The project is planned to initially produce 110,000 b/d of synthetic crude by late 2008, ramping up to 232,000 b/d by 2020.

Cost overruns bigger than Kirstie Alley's thighs have weighed down new oilsands projects. But, in a marked departure from previous projects, CNRL chairman Allan Markin says his company has engaged several firms to provide lump sum or fixed-cost price bids for work amounting to about 68 per cent of the costs of Horizon's first phase.

CNRL expects to spend $1.4 billion on Horizon this year, $2.2 billion in 2006, $2 billion in 2007 and $1.2 billion in 2008.

Also in the oilsands, Suncor Energy Inc. says it expects its upgrader, which caught fire Jan. 4, to return to full production capacity of 225,000 b/d by the summer.

Suncor says its preliminary investigation found that the likely cause of the fire was corrosion in a recycle line. The corrosion caused the line to break and release hydrocarbon vapour, which then ignited.
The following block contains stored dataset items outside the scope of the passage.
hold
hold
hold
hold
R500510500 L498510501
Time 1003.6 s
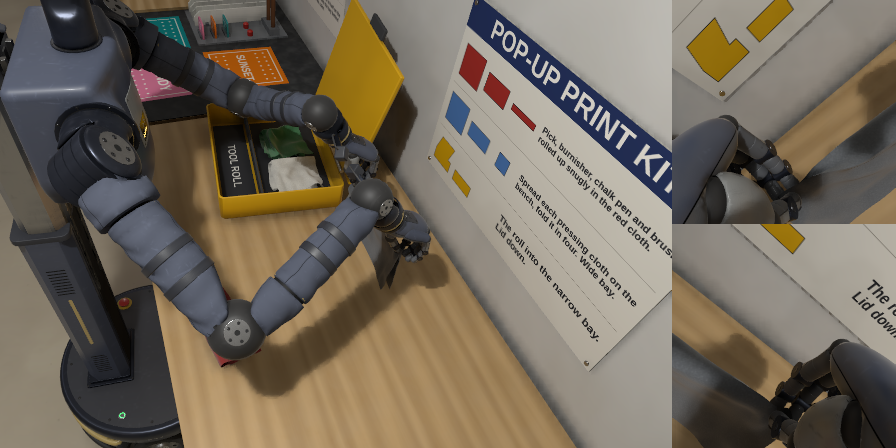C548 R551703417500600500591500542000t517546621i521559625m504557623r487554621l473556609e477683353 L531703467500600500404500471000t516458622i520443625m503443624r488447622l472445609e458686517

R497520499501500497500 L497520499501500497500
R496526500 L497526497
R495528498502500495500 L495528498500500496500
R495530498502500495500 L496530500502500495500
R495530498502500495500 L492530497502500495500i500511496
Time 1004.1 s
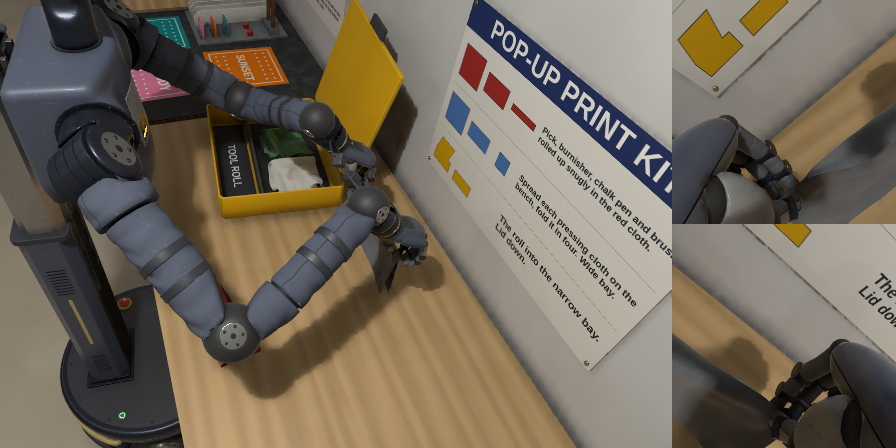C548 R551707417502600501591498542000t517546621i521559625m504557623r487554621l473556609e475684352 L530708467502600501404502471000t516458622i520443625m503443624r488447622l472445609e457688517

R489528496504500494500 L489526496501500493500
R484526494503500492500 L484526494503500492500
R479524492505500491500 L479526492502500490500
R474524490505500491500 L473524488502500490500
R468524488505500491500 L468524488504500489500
The line, which filters heavy oil during the upgrading process, wasn't lined with stainless steel. Suncor says it's now applying stainless steel linings where appropriate in other parts of its operations.

The obvious question, of course, is why did the company not do this before being forced to by the fire - especially in equipment subject to corrosion in a volatile process?
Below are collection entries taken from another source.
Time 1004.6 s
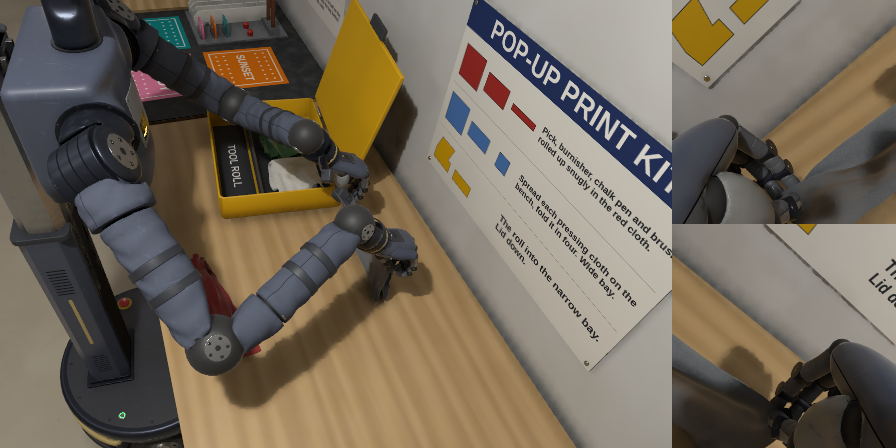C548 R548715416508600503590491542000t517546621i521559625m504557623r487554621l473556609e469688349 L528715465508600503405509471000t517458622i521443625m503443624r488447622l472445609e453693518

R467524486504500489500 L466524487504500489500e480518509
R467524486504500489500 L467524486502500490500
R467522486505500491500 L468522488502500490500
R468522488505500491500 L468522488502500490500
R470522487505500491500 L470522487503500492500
Suncor president and CEO Rick George announced last month that northern Alberta beat out the U.S. for the company's new upgrader - the third to be built beside Suncor's oilsands mine north of Fort McMurray.
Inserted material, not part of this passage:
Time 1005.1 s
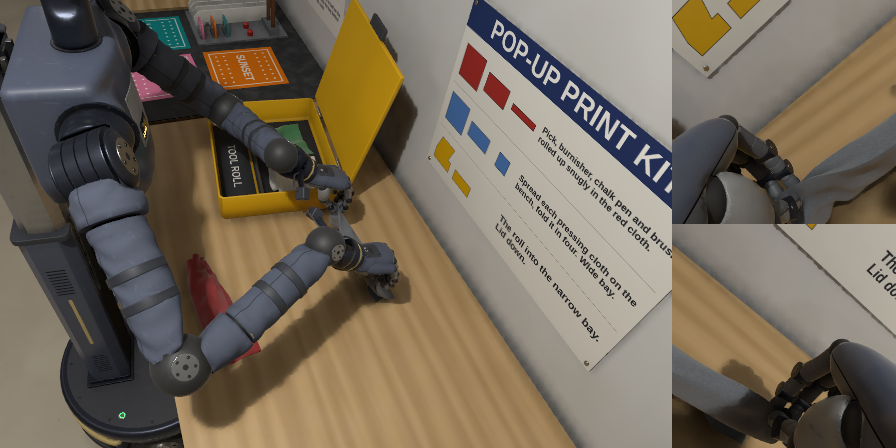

The new upgrader will be a "giant," in terms of capacity, compared with the other two plants. Let's hope the giant comes lined with stainless steel.

The Mackenzie Valley pipeline is losing the race to its bigger Alaska 'cousin.' It's hard to come to any other conclusion, after reports last week that the Deh Cho First Nations in the Northwest Territories are resuming legal action aimed at blocking the $7-billion Mackenzie project.

The Deh Cho, which had put their two lawsuits on hold, say they're fed up with the lack of progress in resolving their governance and land claim issues with Ottawa, after months of jawboning with federal bureaucrats.

In fact, the Mackenzie project has taken two steps backward.

Regulators have halted the environmental review of the 1,220-kilometre line, until the natural gas producers' consortium led by Imperial Oil Ltd. details exactly how the mega-project will affect communities along the route.

The joint review panel says it won't schedule hearings until the developers fill the information gaps in Imperial Oil's 6,500-page submission. Meanwhile, U.S. regulators agreed last week on rules aimed at speeding development of the $20-billion US Alaska Highway pipeline.

According to reports, the new rules issued by the Federal Energy Regulatory Commission will require project developers BP plc, ConocoPhillips and ExxonMobil Corp. to offer access to the pipeline to all interested users on equal terms. Developers also would have to allow for expansions in the system to accommodate growth in Alaska's natural gas output.

The new rules should help developers gauge demand for the pipeline and line up financing for the project.

But what should really worry the would-be Mackenzie Valley pipeline builders in Canada is that mention of allowing for expansions in the Alaska Highway pipeline.

Those expansions - if not the U.S. line itself - will render the Mackenzie line, if it's not built first, about as attractive as Ozzy Osbourne in a thong.